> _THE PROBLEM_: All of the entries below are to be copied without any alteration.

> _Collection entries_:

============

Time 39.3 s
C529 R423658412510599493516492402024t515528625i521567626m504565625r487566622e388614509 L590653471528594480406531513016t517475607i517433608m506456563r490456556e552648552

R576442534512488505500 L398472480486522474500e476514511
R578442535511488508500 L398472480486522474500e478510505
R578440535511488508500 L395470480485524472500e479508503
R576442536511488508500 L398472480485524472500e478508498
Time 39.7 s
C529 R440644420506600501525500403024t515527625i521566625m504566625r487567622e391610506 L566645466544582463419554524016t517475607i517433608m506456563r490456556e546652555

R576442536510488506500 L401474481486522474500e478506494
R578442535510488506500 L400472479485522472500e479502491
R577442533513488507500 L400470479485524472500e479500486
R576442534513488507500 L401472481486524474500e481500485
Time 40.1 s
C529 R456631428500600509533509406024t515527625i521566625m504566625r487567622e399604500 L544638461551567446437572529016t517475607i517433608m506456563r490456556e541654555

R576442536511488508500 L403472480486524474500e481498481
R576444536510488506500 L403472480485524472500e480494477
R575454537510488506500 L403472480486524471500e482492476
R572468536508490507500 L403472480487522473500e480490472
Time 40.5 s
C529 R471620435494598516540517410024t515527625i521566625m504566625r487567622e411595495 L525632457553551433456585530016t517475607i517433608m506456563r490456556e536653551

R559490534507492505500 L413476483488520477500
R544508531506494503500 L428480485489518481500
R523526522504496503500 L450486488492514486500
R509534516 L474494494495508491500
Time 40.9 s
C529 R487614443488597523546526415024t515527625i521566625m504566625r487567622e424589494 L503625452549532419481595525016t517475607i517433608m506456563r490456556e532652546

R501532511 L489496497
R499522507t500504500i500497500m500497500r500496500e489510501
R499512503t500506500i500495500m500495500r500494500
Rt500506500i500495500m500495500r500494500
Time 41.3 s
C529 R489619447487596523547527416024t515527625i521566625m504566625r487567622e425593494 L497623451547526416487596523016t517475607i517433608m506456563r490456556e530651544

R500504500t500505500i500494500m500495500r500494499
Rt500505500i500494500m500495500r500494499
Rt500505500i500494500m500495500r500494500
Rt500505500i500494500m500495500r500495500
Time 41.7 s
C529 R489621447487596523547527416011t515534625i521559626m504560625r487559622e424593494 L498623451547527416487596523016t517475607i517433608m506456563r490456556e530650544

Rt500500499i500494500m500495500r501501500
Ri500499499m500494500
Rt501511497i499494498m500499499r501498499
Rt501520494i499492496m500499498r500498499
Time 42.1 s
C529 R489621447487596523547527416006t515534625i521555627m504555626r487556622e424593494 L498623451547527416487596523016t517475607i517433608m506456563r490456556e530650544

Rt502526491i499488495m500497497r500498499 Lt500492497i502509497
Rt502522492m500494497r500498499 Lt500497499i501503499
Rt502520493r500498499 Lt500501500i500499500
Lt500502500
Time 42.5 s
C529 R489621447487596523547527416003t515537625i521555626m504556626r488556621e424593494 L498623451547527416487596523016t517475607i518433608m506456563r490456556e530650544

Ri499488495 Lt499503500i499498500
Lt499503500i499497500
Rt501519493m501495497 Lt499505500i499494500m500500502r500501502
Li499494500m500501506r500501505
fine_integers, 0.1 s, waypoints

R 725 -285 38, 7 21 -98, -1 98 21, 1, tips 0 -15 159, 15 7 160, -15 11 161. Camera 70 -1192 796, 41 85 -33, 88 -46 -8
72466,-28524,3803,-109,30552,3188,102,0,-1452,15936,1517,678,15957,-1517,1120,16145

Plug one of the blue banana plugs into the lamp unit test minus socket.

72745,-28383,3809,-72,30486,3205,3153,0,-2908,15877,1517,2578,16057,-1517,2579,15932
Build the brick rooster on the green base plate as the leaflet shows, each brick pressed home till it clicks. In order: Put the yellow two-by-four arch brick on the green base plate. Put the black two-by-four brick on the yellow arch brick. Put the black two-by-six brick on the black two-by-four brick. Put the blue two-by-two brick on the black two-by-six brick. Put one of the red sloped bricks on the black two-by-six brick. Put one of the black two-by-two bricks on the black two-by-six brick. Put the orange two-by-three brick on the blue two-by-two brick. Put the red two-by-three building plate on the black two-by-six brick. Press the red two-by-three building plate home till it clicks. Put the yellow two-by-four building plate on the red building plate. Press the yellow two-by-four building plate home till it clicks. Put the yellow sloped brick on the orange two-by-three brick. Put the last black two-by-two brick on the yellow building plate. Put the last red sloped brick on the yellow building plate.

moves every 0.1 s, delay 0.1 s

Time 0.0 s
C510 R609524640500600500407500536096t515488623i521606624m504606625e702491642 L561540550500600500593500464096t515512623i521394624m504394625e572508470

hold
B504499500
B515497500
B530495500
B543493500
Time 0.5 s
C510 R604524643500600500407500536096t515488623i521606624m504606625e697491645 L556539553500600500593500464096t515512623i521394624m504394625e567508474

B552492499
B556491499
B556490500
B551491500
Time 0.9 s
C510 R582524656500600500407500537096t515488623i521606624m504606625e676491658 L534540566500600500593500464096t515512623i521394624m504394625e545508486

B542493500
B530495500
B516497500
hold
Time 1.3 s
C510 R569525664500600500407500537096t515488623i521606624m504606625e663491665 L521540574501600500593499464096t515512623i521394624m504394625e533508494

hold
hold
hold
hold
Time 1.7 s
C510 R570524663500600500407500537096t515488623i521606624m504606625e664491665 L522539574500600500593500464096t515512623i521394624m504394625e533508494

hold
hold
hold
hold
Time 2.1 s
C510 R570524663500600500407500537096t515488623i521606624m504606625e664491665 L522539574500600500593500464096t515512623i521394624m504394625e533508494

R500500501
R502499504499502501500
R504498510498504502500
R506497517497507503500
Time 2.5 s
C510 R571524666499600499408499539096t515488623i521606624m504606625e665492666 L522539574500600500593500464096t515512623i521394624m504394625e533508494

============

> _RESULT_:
Time 39.3 s
C529 R423658412510599493516492402024t515528625i521567626m504565625r487566622e388614509 L590653471528594480406531513016t517475607i517433608m506456563r490456556e552648552

R576442534512488505500 L398472480486522474500e476514511
R578442535511488508500 L398472480486522474500e478510505
R578440535511488508500 L395470480485524472500e479508503
R576442536511488508500 L398472480485524472500e478508498
Time 39.7 s
C529 R440644420506600501525500403024t515527625i521566625m504566625r487567622e391610506 L566645466544582463419554524016t517475607i517433608m506456563r490456556e546652555

R576442536510488506500 L401474481486522474500e478506494
R578442535510488506500 L400472479485522472500e479502491
R577442533513488507500 L400470479485524472500e479500486
R576442534513488507500 L401472481486524474500e481500485
Time 40.1 s
C529 R456631428500600509533509406024t515527625i521566625m504566625r487567622e399604500 L544638461551567446437572529016t517475607i517433608m506456563r490456556e541654555

R576442536511488508500 L403472480486524474500e481498481
R576444536510488506500 L403472480485524472500e480494477
R575454537510488506500 L403472480486524471500e482492476
R572468536508490507500 L403472480487522473500e480490472
Time 40.5 s
C529 R471620435494598516540517410024t515527625i521566625m504566625r487567622e411595495 L525632457553551433456585530016t517475607i517433608m506456563r490456556e536653551

R559490534507492505500 L413476483488520477500
R544508531506494503500 L428480485489518481500
R523526522504496503500 L450486488492514486500
R509534516 L474494494495508491500
Time 40.9 s
C529 R487614443488597523546526415024t515527625i521566625m504566625r487567622e424589494 L503625452549532419481595525016t517475607i517433608m506456563r490456556e532652546

R501532511 L489496497
R499522507t500504500i500497500m500497500r500496500e489510501
R499512503t500506500i500495500m500495500r500494500
Rt500506500i500495500m500495500r500494500
Time 41.3 s
C529 R489619447487596523547527416024t515527625i521566625m504566625r487567622e425593494 L497623451547526416487596523016t517475607i517433608m506456563r490456556e530651544

R500504500t500505500i500494500m500495500r500494499
Rt500505500i500494500m500495500r500494499
Rt500505500i500494500m500495500r500494500
Rt500505500i500494500m500495500r500495500
Time 41.7 s
C529 R489621447487596523547527416011t515534625i521559626m504560625r487559622e424593494 L498623451547527416487596523016t517475607i517433608m506456563r490456556e530650544

Rt500500499i500494500m500495500r501501500
Ri500499499m500494500
Rt501511497i499494498m500499499r501498499
Rt501520494i499492496m500499498r500498499
Time 42.1 s
C529 R489621447487596523547527416006t515534625i521555627m504555626r487556622e424593494 L498623451547527416487596523016t517475607i517433608m506456563r490456556e530650544

Rt502526491i499488495m500497497r500498499 Lt500492497i502509497
Rt502522492m500494497r500498499 Lt500497499i501503499
Rt502520493r500498499 Lt500501500i500499500
Lt500502500
Time 42.5 s
C529 R489621447487596523547527416003t515537625i521555626m504556626r488556621e424593494 L498623451547527416487596523016t517475607i518433608m506456563r490456556e530650544

Ri499488495 Lt499503500i499498500
Lt499503500i499497500
Rt501519493m501495497 Lt499505500i499494500m500500502r500501502
Li499494500m500501506r500501505
fine_integers, 0.1 s, waypoints

R 725 -285 38, 7 21 -98, -1 98 21, 1, tips 0 -15 159, 15 7 160, -15 11 161. Camera 70 -1192 796, 41 85 -33, 88 -46 -8
72466,-28524,3803,-109,30552,3188,102,0,-1452,15936,1517,678,15957,-1517,1120,16145

Plug one of the blue banana plugs into the lamp unit test minus socket.

72745,-28383,3809,-72,30486,3205,3153,0,-2908,15877,1517,2578,16057,-1517,2579,15932
Build the brick rooster on the green base plate as the leaflet shows, each brick pressed home till it clicks. In order: Put the yellow two-by-four arch brick on the green base plate. Put the black two-by-four brick on the yellow arch brick. Put the black two-by-six brick on the black two-by-four brick. Put the blue two-by-two brick on the black two-by-six brick. Put one of the red sloped bricks on the black two-by-six brick. Put one of the black two-by-two bricks on the black two-by-six brick. Put the orange two-by-three brick on the blue two-by-two brick. Put the red two-by-three building plate on the black two-by-six brick. Press the red two-by-three building plate home till it clicks. Put the yellow two-by-four building plate on the red building plate. Press the yellow two-by-four building plate home till it clicks. Put the yellow sloped brick on the orange two-by-three brick. Put the last black two-by-two brick on the yellow building plate. Put the last red sloped brick on the yellow building plate.

moves every 0.1 s, delay 0.1 s

Time 0.0 s
C510 R609524640500600500407500536096t515488623i521606624m504606625e702491642 L561540550500600500593500464096t515512623i521394624m504394625e572508470

hold
B504499500
B515497500
B530495500
B543493500
Time 0.5 s
C510 R604524643500600500407500536096t515488623i521606624m504606625e697491645 L556539553500600500593500464096t515512623i521394624m504394625e567508474

B552492499
B556491499
B556490500
B551491500
Time 0.9 s
C510 R582524656500600500407500537096t515488623i521606624m504606625e676491658 L534540566500600500593500464096t515512623i521394624m504394625e545508486

B542493500
B530495500
B516497500
hold
Time 1.3 s
C510 R569525664500600500407500537096t515488623i521606624m504606625e663491665 L521540574501600500593499464096t515512623i521394624m504394625e533508494

hold
hold
hold
hold
Time 1.7 s
C510 R570524663500600500407500537096t515488623i521606624m504606625e664491665 L522539574500600500593500464096t515512623i521394624m504394625e533508494

hold
hold
hold
hold
Time 2.1 s
C510 R570524663500600500407500537096t515488623i521606624m504606625e664491665 L522539574500600500593500464096t515512623i521394624m504394625e533508494

R500500501
R502499504499502501500
R504498510498504502500
R506497517497507503500
Time 2.5 s
C510 R571524666499600499408499539096t515488623i521606624m504606625e665492666 L522539574500600500593500464096t515512623i521394624m504394625e533508494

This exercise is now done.